According to the findings, specialists agreed on many counts: All 16 favored reporting information on 21 conditions to adult patients. Most of these were variations that increase risk of cancer or metabolic disorders, such as phenylketonuria, a rare inability to break down the amino acid phenylalanine.
They also tended to agree that information should be returned to a physician when the patient or research participant is an adult, and when there is the opportunity to intervene to decrease the risk of the potential disorder, such as a predisposition to cancer.
But there was less agreement over how to deal with findings pertaining to children, including mutations that increase risk of neurodevelopmental disorders, mutations with only a presumed or predicted risk, and disorders without the potential for direct medical intervention.
Individual specialists varied significantly in their opinions. For example, one thought results from only 30 percent of the genes or disorders in the study should be reported, whereas two others thought that the physicians who ordered the test should get 100 percent of the information.
As the authors point out, the study has significant limitations. Most physicians won’t make decisions in a vacuum, without information on family history or patient preference. (Some people want to know more about uncertain medical risk than others.) And the authors did not attempt to survey a representative sample of genetics experts.

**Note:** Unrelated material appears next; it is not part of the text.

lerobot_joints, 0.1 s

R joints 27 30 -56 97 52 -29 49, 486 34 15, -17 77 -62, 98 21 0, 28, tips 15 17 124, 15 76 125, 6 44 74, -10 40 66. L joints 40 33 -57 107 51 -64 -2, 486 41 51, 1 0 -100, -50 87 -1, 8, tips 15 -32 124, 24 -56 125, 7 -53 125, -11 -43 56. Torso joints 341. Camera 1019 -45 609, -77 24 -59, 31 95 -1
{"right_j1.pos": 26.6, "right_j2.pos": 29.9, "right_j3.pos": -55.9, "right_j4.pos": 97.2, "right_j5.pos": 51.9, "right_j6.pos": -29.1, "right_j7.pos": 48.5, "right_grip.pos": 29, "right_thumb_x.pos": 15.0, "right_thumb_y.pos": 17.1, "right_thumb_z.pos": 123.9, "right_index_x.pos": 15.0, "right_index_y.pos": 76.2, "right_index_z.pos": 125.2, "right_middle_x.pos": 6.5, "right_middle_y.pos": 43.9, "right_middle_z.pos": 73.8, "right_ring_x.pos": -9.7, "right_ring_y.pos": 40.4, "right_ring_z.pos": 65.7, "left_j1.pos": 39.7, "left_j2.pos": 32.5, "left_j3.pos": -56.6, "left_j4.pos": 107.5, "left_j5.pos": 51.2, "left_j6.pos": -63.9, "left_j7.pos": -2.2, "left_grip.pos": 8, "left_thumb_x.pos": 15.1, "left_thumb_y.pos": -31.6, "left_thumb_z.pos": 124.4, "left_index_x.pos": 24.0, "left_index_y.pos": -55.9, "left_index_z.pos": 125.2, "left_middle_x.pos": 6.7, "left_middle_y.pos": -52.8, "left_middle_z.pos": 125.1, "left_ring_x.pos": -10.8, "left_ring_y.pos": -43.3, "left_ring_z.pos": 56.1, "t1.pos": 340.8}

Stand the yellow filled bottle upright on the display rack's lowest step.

But hopefully the findings will trigger a more exhaustive discussion of how to deal with incidental findings in genomics, a problem that is only going to grow as the cost of sequencing drops and whole-genome sequencing becomes a more common tool in medicine.
The Medical Genetics Laboratories at Baylor College of Medicine in Houston, Texas, for example, now offers exome sequencing — reading the DNA of the gene-coding part of the genome — as one of its clinical services, with whole-genome sequencing not far behind.
The researchers say the next steps will be to learn what patients and research participants want to know about their genomes, and to better understand why specialists’ opinions vary so widely.